YAŞAM ŞEKLİ VURGUSU…
HOD Yönetim Kurulu Üyesi Doç. Dr. Anıl Tombak da, “Kanser tedavisinin çok yönlü bir tedavi olduğuna ve sadece hekimin gayretinin yeterli olmadığına dikkat çekerek, “Tedavide hastanın moralinin yüksek seviyede olması çok önemli. Hasta ve hasta yakınlarının moralini yüksek tutmak amacıyla yeterli psikolojik destek sağlanmalıdır. Psikolojik destek alan hastalar daha umutlu yaşadıkları ve hayata daha olumlu baktıkları için tedaviye uyumları artmakta, bu da hastalığın tedavisinde başarı şansını yükseltmektedir” dedi. Doç. Dr. Tombak, yaşam şekli değişikliğinin de tedaviye olumlu katkı sağlayan bir unsur olduğunu belirtti ve “Sigaradan uzak durulması, hareketli bir yaşam, obeziteden kaçınmak ve dengeli beslenme en önemli yardımcı unsurlardır” dedi.
KUTU KUTU KUTU KUTU
KÖK HÜCRE NAKLİ SAYISINDA HIZLI ARTIŞ
Ülkemizde son 15 yılda kök hücre nakli sayısı Avrupa’ya göre 10 kattan fazla arttı. Toplantıda, ülkemizin Ulusal Kemik İliği Bankası TÜRKÖK’ün kurulmasının kök hücre naklinde yarattığı büyük etkiye dikkat çeken Doç. Dr. Ali İrfan Emre Tekgündüz, “2015 yılında 24’ü pediatrik ve 53’ü erişkin olmak üzere toplam 77 merkezde 3.593 kök hücre nakli gerçekleştirildi. Son 15 yılda Avrupa’daki nakil sayısı yüzde 80 artarken, ülkemizdeki artış yüzde 860 ile 10 kattan fazla oldu. TÜRKÖK Projesi öncesinde ülkemizin 2 merkezine kayıtlı kök hücre vericisi havuzu 20.000’di ve 2015 yılında bu merkezlerden Türk hastalara gerçekleşen nakil sayısı 6’ydı. Nisan 2015’te TÜRKÖK kuruldu. Temmuz 2016 sonu itibariyle 16 ayda donör havuzu 127’bine ulaştı. Bu sürede TÜRKÖK havuzundan Türk hastalara 127 nakil yapıldı”.
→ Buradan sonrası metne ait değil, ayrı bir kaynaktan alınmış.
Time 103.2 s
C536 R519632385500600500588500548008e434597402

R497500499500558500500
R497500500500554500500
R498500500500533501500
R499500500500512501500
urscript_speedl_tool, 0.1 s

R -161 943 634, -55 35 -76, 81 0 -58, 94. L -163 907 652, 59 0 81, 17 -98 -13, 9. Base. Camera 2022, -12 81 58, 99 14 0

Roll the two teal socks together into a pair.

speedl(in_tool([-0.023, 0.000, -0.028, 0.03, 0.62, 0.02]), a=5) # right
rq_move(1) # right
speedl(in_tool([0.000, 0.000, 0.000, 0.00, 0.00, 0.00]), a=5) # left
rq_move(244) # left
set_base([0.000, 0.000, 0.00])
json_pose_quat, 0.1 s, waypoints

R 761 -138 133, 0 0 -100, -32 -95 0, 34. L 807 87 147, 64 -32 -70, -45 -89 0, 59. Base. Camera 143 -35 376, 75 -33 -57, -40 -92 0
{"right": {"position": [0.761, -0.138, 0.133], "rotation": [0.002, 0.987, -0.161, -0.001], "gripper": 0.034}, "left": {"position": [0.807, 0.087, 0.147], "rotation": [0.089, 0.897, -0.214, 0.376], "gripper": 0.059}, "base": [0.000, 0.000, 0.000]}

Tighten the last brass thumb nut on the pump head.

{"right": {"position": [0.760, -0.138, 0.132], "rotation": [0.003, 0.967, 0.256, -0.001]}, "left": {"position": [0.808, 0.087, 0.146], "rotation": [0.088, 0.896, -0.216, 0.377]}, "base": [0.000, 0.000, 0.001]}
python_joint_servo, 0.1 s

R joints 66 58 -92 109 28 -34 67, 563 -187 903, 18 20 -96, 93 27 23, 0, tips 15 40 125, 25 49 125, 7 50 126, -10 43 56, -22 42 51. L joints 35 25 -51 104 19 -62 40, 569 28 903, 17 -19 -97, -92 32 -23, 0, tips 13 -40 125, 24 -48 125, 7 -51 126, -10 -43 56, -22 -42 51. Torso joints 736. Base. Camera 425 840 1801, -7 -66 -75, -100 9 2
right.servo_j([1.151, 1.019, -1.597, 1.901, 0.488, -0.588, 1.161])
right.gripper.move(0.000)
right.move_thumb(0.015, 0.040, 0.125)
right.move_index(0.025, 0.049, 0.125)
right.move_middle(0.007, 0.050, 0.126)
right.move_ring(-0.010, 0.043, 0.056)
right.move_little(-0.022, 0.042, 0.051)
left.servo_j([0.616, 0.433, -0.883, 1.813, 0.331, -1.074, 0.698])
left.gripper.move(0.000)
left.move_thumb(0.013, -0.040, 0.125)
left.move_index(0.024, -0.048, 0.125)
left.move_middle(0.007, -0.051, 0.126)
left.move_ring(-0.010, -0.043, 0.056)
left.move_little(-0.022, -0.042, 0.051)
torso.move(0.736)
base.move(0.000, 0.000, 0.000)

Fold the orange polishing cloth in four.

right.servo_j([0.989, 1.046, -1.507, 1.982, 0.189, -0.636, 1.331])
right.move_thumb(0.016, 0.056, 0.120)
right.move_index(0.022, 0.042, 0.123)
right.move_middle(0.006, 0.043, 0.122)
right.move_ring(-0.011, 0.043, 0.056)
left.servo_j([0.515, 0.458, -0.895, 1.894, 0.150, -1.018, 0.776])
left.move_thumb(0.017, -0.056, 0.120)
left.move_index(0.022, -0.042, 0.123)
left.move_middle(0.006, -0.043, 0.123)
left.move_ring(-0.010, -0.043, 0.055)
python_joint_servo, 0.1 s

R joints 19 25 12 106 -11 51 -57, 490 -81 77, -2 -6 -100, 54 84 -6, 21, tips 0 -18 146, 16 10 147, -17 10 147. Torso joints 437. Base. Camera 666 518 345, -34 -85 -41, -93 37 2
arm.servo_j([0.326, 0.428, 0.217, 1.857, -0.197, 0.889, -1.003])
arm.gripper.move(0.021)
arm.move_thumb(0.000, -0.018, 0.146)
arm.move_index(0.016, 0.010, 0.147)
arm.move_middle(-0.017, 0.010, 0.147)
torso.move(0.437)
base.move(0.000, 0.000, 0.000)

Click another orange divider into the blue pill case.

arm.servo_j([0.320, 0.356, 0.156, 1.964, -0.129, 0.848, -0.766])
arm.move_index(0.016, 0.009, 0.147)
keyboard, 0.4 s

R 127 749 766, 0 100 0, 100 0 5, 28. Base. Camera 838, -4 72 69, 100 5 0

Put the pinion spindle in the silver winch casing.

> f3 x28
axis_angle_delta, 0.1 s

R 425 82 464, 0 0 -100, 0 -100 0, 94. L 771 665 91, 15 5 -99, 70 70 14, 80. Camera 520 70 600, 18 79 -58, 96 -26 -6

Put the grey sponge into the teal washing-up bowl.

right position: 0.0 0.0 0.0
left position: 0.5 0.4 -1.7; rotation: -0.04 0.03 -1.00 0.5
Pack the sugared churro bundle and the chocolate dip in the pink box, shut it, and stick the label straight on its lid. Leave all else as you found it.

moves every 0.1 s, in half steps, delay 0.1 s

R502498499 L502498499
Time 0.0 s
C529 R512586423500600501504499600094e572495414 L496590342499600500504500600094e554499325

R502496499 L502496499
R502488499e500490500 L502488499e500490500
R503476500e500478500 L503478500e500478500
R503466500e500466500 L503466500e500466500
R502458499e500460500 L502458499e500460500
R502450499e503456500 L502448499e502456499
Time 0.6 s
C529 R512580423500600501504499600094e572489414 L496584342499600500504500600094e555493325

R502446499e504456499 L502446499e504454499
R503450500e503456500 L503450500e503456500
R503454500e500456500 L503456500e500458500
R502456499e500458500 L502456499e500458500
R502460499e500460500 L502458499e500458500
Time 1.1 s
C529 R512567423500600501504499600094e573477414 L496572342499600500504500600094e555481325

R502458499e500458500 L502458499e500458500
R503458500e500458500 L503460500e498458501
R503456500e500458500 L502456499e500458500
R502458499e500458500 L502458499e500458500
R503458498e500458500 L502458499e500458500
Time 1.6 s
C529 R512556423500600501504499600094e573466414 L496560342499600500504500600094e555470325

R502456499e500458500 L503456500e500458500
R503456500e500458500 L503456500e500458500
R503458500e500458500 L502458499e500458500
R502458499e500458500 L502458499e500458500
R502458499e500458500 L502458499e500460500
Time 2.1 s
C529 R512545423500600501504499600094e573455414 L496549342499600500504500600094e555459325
DÜNYA KEMİK İLİĞİ BANKASI’NA ÜYE OLDUK
TÜRKÖK’ün Nisan 2016’da Dünya Kemik İliği Bankası Üyesi olduğunu belirten Doç. Dr. Tekgündüz, şunları söyledi:
“Bu süre içinde yurtdışından hastalar için TÜRKÖK’ten 24 aday saptandı. Hatta 4 Ağustos 2016’da bir TÜRKÖK vericisinden ilk yurtdışı nakil Hintli bir hastaya gerçekleştirildi. TÜRKÖK’te, taramadan nakile geçen süre 100 gün iken, yurtdışı bankalarında bu süre 200 gün yani 2 katı. TÜRKÖK bekleme süresini yüzde 50 azalttı. Ayrıca yurtdışı kemik iliği bankalarından yararlanmanın maliyeti 35 bin Euro iken, TÜRKÖK bu maliyeti 7 kat azaltarak 5 bine düşürdü.”